Results 1 to 29 of 29

Thread: The Sordid Tale of Candace Mossler

  1. #1
    Taggerez Guest

    The Sordid Tale of Candace Mossler

    Jacques Mossler was the head of a $33 million banking, loan and insurance empire with companies all over the country. He had gone to work at an early age to support his mother after his father died. He progressed from car mechanic to car salesman on to used-car dealer to new-car dealer to car financing.

    In 1947, while divorcing by first wife, Mossler met Candace Weatherby Johnson, a busty and attractive 33-year old former model and mother of two from Georgia who was also getting a divorce. Mossler and Candy married the next year, moved to Houston in 1950 and made their home in a mansion in the top line River Oaks neighborhood. Candace Mossler quickly became a key figure in Houston high society, earning a reputation as a charming hostess, entertaining visiting celebrities and taking active part in civic, cultural and charitable causes.
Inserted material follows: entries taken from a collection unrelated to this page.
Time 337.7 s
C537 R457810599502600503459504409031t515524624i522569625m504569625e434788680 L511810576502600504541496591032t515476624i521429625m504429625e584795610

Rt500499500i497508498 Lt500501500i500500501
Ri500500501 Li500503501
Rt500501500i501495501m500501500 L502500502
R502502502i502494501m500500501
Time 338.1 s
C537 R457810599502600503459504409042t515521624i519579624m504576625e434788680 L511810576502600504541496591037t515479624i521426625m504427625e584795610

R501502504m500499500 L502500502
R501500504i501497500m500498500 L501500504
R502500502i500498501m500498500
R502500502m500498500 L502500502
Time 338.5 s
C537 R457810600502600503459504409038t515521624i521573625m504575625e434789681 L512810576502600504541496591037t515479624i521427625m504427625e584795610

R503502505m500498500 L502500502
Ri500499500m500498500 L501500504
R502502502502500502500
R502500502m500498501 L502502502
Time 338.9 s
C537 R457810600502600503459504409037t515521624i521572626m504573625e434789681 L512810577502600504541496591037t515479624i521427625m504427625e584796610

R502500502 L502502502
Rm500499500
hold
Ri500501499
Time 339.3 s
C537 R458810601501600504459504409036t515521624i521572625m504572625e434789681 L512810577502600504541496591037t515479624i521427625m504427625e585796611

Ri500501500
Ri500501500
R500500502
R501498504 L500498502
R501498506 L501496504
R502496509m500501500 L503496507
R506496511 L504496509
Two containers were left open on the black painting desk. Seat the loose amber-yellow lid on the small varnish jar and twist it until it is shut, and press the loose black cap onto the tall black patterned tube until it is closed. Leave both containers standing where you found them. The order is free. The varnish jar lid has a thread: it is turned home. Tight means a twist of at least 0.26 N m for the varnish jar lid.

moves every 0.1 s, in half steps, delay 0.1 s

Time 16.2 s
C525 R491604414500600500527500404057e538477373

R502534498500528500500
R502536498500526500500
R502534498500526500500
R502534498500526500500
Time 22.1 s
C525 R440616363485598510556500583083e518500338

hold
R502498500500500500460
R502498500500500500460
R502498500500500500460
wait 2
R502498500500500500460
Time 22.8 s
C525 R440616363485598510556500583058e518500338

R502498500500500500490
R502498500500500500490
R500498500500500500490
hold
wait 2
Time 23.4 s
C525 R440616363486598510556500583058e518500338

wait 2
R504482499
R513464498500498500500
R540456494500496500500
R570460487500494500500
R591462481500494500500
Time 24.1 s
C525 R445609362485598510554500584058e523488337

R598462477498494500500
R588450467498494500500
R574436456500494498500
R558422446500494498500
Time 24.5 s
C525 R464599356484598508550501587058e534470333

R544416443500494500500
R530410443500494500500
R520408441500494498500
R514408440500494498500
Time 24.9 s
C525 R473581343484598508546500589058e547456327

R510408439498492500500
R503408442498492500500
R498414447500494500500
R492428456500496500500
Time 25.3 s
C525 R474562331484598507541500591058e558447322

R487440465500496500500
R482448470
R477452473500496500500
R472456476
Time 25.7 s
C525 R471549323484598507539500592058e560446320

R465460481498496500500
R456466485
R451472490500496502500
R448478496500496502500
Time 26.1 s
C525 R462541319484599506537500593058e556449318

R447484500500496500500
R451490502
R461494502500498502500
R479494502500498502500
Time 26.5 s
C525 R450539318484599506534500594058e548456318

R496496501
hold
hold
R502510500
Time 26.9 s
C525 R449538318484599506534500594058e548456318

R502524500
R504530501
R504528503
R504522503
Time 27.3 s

    In 1961, Candy Mossler took in Melvin Lane Powers, the son of her older sister, Elizabeth Weatherby Powers. Melvin was a brawny 20-year old who had blown in from Pontiac, Michigan where he had fallen in with a group of swindlers and had spent 90 days in jail for fraud. He was still on probation when he showed up in Houston directed by his mother, who hoped Candy’s wealth would help set her son straight. Candy talked Jacques into giving her nephew a job at one of Mossler’s financial firms and letting him live with the family.

    In 1962 Jacques Mossler suffered a respiratory infection and traveled alone to Europe for treatment. He also began spending more time on Key Biscayne for the healthy ocean air. Back in Houston, Candy began to develop a very close relationship with her nephew. Before long, the pair crossed the line and became lovers. Candy and Mel’s relationship became an open secret around the house. Jacques learned of his wife’s incestuous affair after he was tipped off by a servant. This prompted him to read Candy’s diary which confirmed the charges.

    Afterward, Jacques paid a visit to the Harris County DA to see about bringing criminal charges against Powers for breaking up his home. The authorities dissuaded him, warning of the potential for scandalous publicity. Jacques fired Powers from his job and booted him from the mansion then retreated to Europe. He eventually returned to the United States, but was too embarrassed to live in Houston, where rumors of the incest tittered through high society. He moved to a modest two-bedroom unit at the Governors Lodge apartment complex in Key Biscayne.

    Though their relationship was strained, neither Jacques nor Candy made legal moves to separate or divorce. Each had financial motivation not to. According to the terms of a pre-nuptual they had signed, Candy would receive only $200,000 if she sued for divorce and Jacques knew she could get half of his fortune if he sought the divorce. The couple was locked in a legal and financial standoff.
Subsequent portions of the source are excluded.